Allison Johnson at The Verge tried making a yard care app by writing a long prompt in Google’s AI Studio for Gemini. Within minutes, Gemini produced a working app preview, plus an error message that could be fixed with a button. Johnson described it as exciting, even though the system used technical terms she did not understand.
The app was meant to organize yard chores, suggest what to do next, use local weather, and include an “AI plant doctor” that could look at photos. Some parts worked quickly, like the plant doctor, which gave a detailed diagnosis after Johnson uploaded a photo of a struggling rhododendron. Gemini blamed the yard’s landscape fabric and river rock setup, saying it could block water and “suffocate” roots, and also heat them up.
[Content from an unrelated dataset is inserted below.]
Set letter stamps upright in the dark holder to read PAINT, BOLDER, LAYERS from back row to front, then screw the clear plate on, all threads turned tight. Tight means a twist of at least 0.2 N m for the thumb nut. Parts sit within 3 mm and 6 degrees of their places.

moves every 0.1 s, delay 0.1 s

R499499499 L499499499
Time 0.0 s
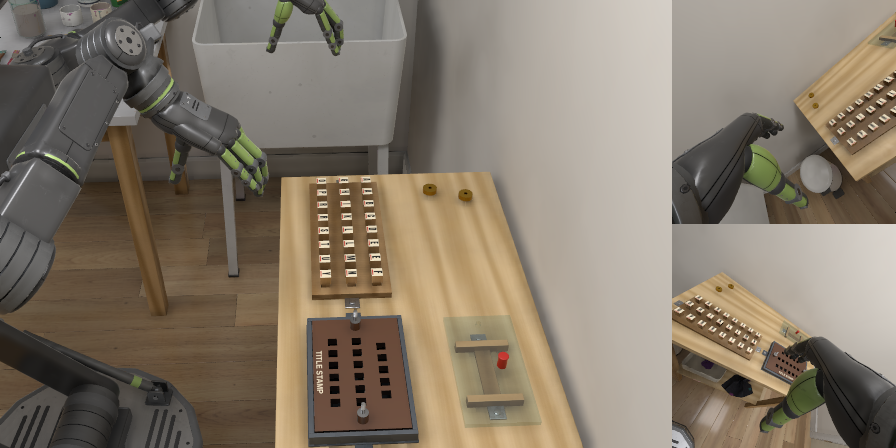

Other parts needed lots of back-and-forth. Johnson said the first version had unreadable colors, and later versions still had basic issues like not being able to edit chores, schedule them, or correctly sort one-time versus recurring tasks. Each fix required waiting for Gemini, then reinstalling a new version on her phone.
This story highlights a growing trend: more people are using AI tools to make small personal apps, even if they do not code. It also shows the limits. AI can act like a fast assistant, but it may miss real-world details, like readable design or accurate live weather, unless the person guiding it is very specific.